A snakemake example, that current should run to completion, but is randomly failing.
As soon as more than 1 job gets submitted concurrently to the queue, the jobs starts to fail. It appears to be specific to the installation of slurm on the eRI, as the code executes flawlessly on both NeSI and the old/current AgR hardware.
This workflow generates 12 files in ./results/. One for each iteration of the array 0-5. The ./results/hostname_n.txt file contains the hostname where the job got executed. The ./results/file_n.txt file is a 10M binary file created with the dd command (dd if=/dev/zero of={output.file} bs=10M count=1).

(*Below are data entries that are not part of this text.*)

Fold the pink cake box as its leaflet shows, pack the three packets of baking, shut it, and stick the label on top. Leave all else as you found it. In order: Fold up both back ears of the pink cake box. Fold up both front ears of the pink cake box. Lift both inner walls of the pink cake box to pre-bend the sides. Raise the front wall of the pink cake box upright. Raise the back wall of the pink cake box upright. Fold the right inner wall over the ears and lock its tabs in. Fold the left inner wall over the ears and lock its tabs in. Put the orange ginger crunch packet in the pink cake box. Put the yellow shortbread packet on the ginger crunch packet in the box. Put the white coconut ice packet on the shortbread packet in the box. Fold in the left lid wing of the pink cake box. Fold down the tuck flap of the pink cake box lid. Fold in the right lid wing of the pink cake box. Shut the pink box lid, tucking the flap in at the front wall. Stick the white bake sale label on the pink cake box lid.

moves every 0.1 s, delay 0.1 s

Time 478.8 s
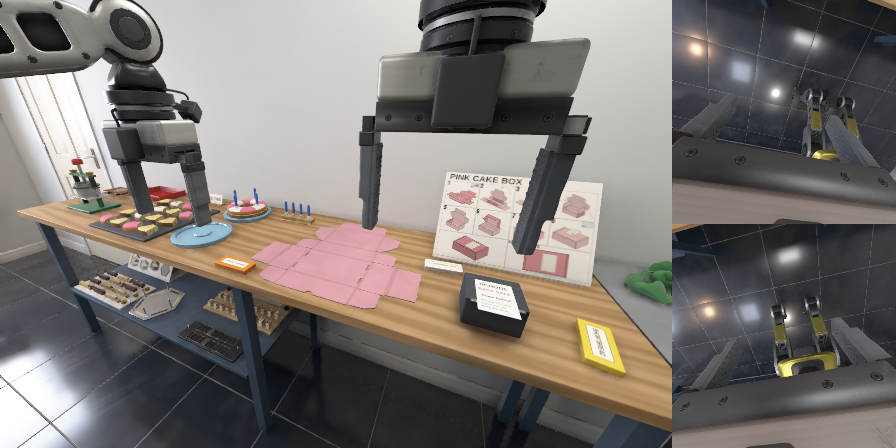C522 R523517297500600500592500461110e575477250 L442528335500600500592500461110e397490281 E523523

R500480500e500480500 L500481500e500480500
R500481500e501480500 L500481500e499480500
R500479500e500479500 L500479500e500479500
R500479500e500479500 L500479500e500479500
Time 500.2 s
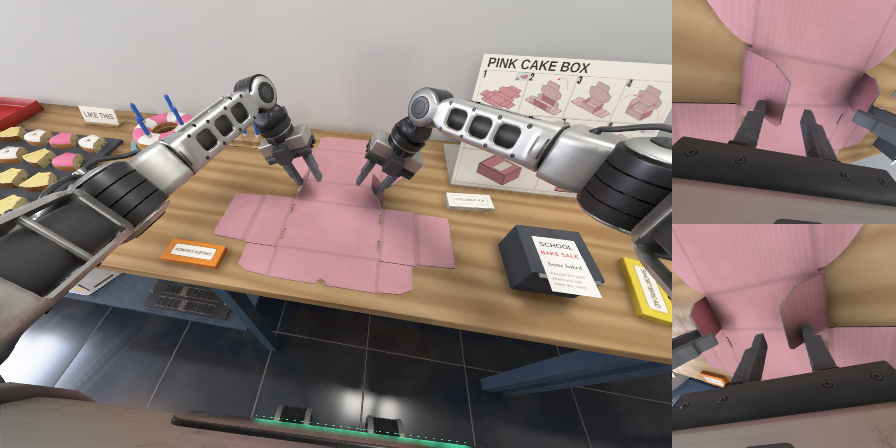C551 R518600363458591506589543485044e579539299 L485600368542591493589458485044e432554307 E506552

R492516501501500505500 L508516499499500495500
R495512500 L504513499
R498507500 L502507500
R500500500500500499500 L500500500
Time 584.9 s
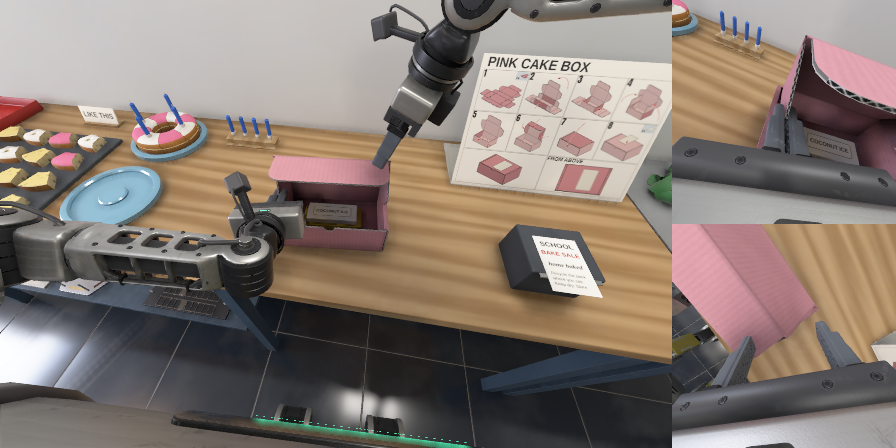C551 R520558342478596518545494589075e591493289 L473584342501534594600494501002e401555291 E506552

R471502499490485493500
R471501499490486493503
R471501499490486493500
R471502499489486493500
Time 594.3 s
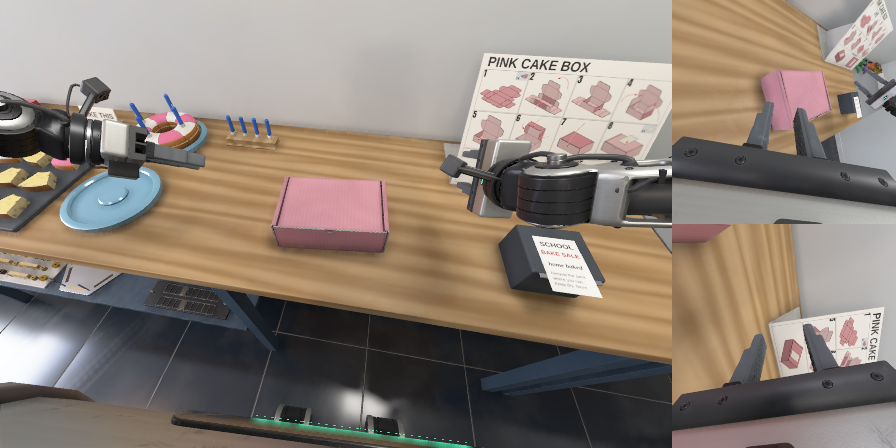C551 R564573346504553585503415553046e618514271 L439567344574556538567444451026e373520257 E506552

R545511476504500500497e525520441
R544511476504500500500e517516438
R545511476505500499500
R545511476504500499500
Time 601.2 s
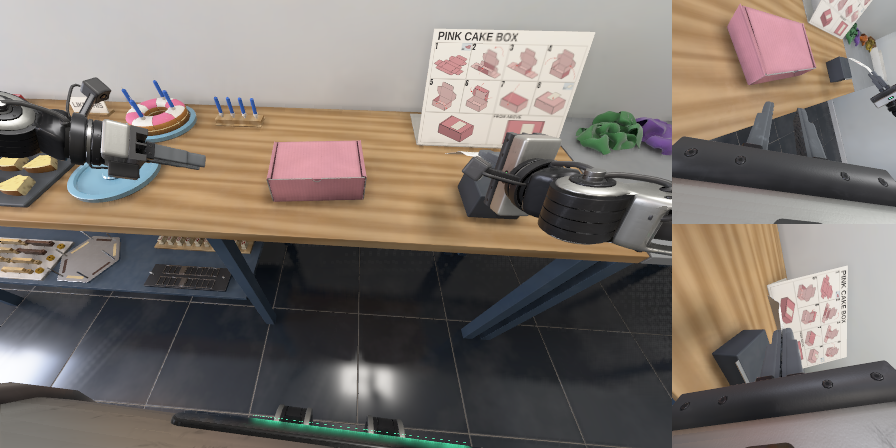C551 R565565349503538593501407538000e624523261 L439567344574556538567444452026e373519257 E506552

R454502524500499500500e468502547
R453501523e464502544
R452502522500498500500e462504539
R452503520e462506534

The job sleeps between 5s and 10s after the creation of ./results/file_n.txt before it terminates.
- sh setup.sh
This runs the required command to install snakemake and the python. No version is specified, since this should always be able to run (there are no other dependencies except for snakemake and python).

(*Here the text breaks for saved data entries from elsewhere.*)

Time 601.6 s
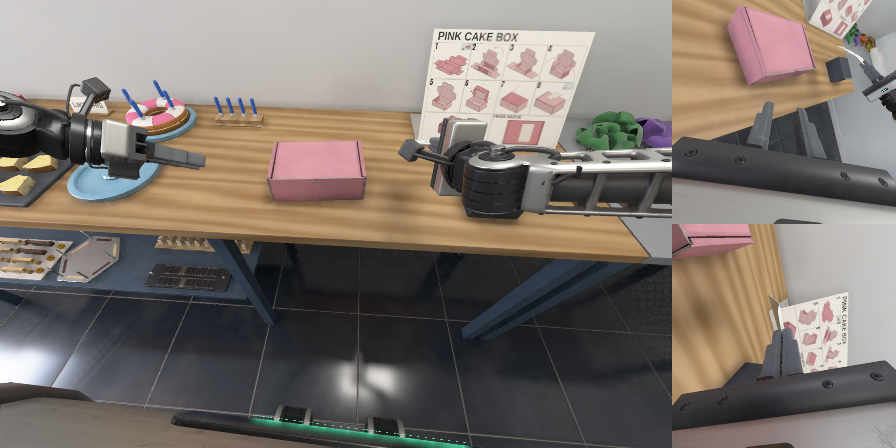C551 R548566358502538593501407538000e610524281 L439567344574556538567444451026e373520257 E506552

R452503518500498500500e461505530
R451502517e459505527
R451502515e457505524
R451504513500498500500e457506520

- Activate conda-env with: conda activate ./conda-env
2.1) sh run_single.sh
*** THIS WILL ONLY RUN ON THE ERI HARDWARE ***
This runs the Snakmake workflow, submitting jobs one after another to the queue. The workflow completes succesfully, with 12 files created in ./results. This is the expected behaviour of the workflow.
2.2) sh run_multiple.sh
** THIS WILL ONLY RUN ON THE ERI HARDWARE **
This runs the same Snakemake workflow, except that 6 jobs will be added to the queue simultanously. These jobs fail randomly. There logfiles (./logs) provides no debuggin information, and there appears to be no errors.
2.3) sh run_agr.sh
THIS ONLY RUNS ON THE AGR HARDWARE, AND COMPLETES SUCCESFULLY WITH MULTIPLE JOBS SUBMITTED IN THE QUEUE
This works as expected, with multiple jobs submitted to the queue, and the workflow completes without any errors.
2.4) sh run_nesi.sh
** THIS RUNS ON NESI, AND SUBMITS TO MILAN **
This works as expected, with multiple jobs submitted to the queue, and the workdlow completes.